This paper introduces Long-Short Chain-of-Thought Mixture Supervised Fine-Tuning (LS-Mixture SFT), which combines long and short CoT datasets to fine-tune non-reasoning LLMs, achieving a 2.3% average accuracy improvement and 47.61% response length reduction on reasoning benchmarks.
Supervised Learning, Fine-tuning, Large Language Model, Reasoning, Efficiency
Bin Yu, Hang Yuan, Yuliang Wei, Bailing Wang, Weizhen Qi, Kai Chen
Harbin Institute of Technology, East China Normal University, Zhongguancun Academy, Zhongguancun Institute of Artificial Intelligence
Generated by grok-3
Background Problem
The paper addresses the challenge of transferring reasoning capabilities from large reasoning models (LRMs) to non-reasoning large language models (LLMs) via supervised fine-tuning (SFT) using distilled Chain-of-Thought (CoT) data. A key issue is the ‘overthinking’ problem inherited from teacher models, where student models generate verbose and redundant reasoning chains, leading to inefficiency during inference. The research aims to solve this by enabling non-reasoning models to perform efficient reasoning without sacrificing accuracy, specifically by avoiding the overthinking issue during the distillation stage.
Method
The proposed method, Long-Short Chain-of-Thought Mixture Supervised Fine-Tuning (LS-Mixture SFT), focuses on eliciting efficient reasoning in non-reasoning LLMs. Its core idea is to mix long CoT reasoning trajectories (distilled from LRMs) with their shorter, structure-preserved rewritten versions to train models that balance comprehensive and concise reasoning. The implementation involves three stages:
- Structure-preserved CoT Rewriting: A large language model (Qwen2.5-72B-Instruct) rewrites long CoT trajectories into shorter versions while maintaining logical structure and critical steps using constrained prompts, creating a short CoT dataset.

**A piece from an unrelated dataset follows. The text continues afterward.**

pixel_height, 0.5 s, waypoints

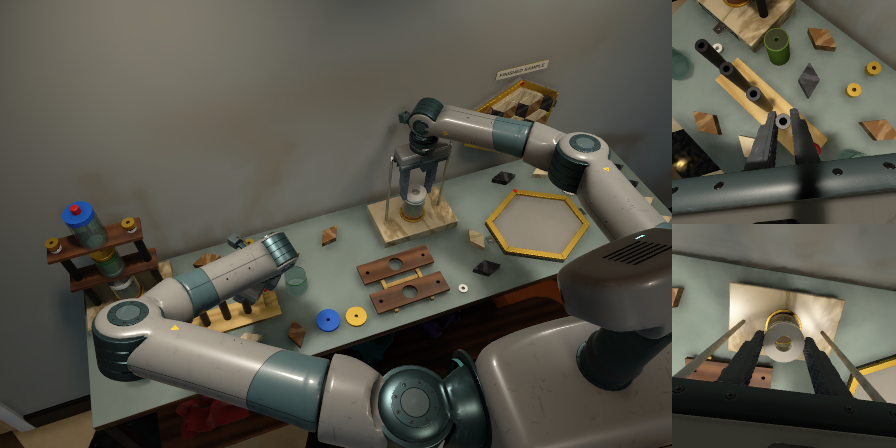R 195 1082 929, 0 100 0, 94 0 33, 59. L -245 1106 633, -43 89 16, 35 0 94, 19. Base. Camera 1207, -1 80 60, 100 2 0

- Mixture Supervised Fine-Tuning: The long and short CoT datasets are randomly combined into a mixed dataset (s1K-mix), which is used to fine-tune a non-reasoning LLM (Qwen2.5-32B-Instruct) with special tokens (
, ) to separate reasoning and answer parts, optimizing for both detailed and brief reasoning patterns. - Inference-time Balanced Thinking: During inference, the model uses a balanced thinking prompt to generate reasoning chains that optimize both effectiveness and efficiency, avoiding extremes of overthinking or oversimplification.
Experiment
The experiments were conducted using the s1K-mix dataset, derived from the s1K-1.1 dataset (1,000 long CoT instances from DeepSeek R1), with short CoT versions created via structure-preserved rewriting (984 instances after filtering errors). The setup involved fine-tuning Qwen2.5-32B-Instruct into s1-mix-32B, compared against baselines like s1.1-32B, DeepSeek R1, and OpenAI o1 series on three reasoning benchmarks: MATH500 (math problems), AIME24 (high school math competition), and GPQA Diamond (PhD-level science questions). The design aimed to test both accuracy and response length, reflecting efficiency. Results showed s1-mix-32B outperforming s1.1-32B with accuracy improvements of 2.2% (MATH500), 6.7% (AIME24), and 2% (GPQA), averaging a 2.3% gain, while reducing response length by 47.61%. Ablation studies confirmed the efficacy of structure-preserved rewriting over direct compression and the mixture strategy over long-only or short-only datasets, with balanced thinking mode at inference proving optimal. However, the benchmark selection is narrow, focusing on math and science, which may not generalize to other reasoning tasks. The results match the expectation of improved efficiency and accuracy, but lack qualitative analysis of rewritten CoTs or failure cases.
Further Thoughts
The LS-Mixture SFT approach opens up several avenues for deeper exploration. One intriguing aspect is the potential integration with dynamic mixture ratios—could the proportion of long to short CoT data be adjusted during training based on real-time model performance or task complexity, perhaps using reinforcement learning signals? This could address potential overfitting to either verbose or overly concise reasoning styles. Additionally, the reliance on a specific rewriter model (Qwen2.5-72B-Instruct) raises questions about robustness—how would the method perform with weaker or domain-specific rewriters, and could this introduce biases in the short CoT data? Comparing this approach to other efficiency-focused methods, such as token-budget allocation or reinforcement learning-based compression (as mentioned in related work), might reveal complementary strategies. Furthermore, extending the evaluation to diverse reasoning domains beyond math and science, such as commonsense reasoning or ethical dilemmas, could validate the generalizability of the method. Finally, connecting this to broader AI safety and alignment research, concise reasoning could reduce interpretability challenges in LLMs, but might also risk losing critical intermediate steps needed for transparency—how can this trade-off be managed?